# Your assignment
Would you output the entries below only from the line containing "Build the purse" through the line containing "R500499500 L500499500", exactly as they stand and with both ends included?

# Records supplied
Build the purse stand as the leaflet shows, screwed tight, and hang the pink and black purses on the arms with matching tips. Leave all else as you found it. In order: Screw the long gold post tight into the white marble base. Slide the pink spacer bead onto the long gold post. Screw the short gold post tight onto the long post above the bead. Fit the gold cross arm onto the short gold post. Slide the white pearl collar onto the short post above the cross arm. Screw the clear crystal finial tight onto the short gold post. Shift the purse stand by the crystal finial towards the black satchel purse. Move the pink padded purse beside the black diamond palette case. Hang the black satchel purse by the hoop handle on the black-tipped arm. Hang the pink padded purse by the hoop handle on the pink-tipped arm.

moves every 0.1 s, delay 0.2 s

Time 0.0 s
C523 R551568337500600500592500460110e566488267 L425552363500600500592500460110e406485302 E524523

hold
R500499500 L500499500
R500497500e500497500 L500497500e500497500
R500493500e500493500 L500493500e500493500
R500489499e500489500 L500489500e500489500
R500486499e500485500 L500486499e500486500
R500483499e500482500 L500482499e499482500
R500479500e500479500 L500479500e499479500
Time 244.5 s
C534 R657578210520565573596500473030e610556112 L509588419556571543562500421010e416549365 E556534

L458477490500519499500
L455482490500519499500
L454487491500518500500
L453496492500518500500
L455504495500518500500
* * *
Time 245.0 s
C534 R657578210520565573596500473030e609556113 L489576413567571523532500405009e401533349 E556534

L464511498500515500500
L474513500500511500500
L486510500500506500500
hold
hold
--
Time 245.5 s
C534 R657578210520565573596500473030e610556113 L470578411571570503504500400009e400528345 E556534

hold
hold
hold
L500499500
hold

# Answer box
Build the purse stand as the leaflet shows, screwed tight, and hang the pink and black purses on the arms with matching tips. Leave all else as you found it. In order: Screw the long gold post tight into the white marble base. Slide the pink spacer bead onto the long gold post. Screw the short gold post tight onto the long post above the bead. Fit the gold cross arm onto the short gold post. Slide the white pearl collar onto the short post above the cross arm. Screw the clear crystal finial tight onto the short gold post. Shift the purse stand by the crystal finial towards the black satchel purse. Move the pink padded purse beside the black diamond palette case. Hang the black satchel purse by the hoop handle on the black-tipped arm. Hang the pink padded purse by the hoop handle on the pink-tipped arm.

moves every 0.1 s, delay 0.2 s

Time 0.0 s
C523 R551568337500600500592500460110e566488267 L425552363500600500592500460110e406485302 E524523

hold
R500499500 L500499500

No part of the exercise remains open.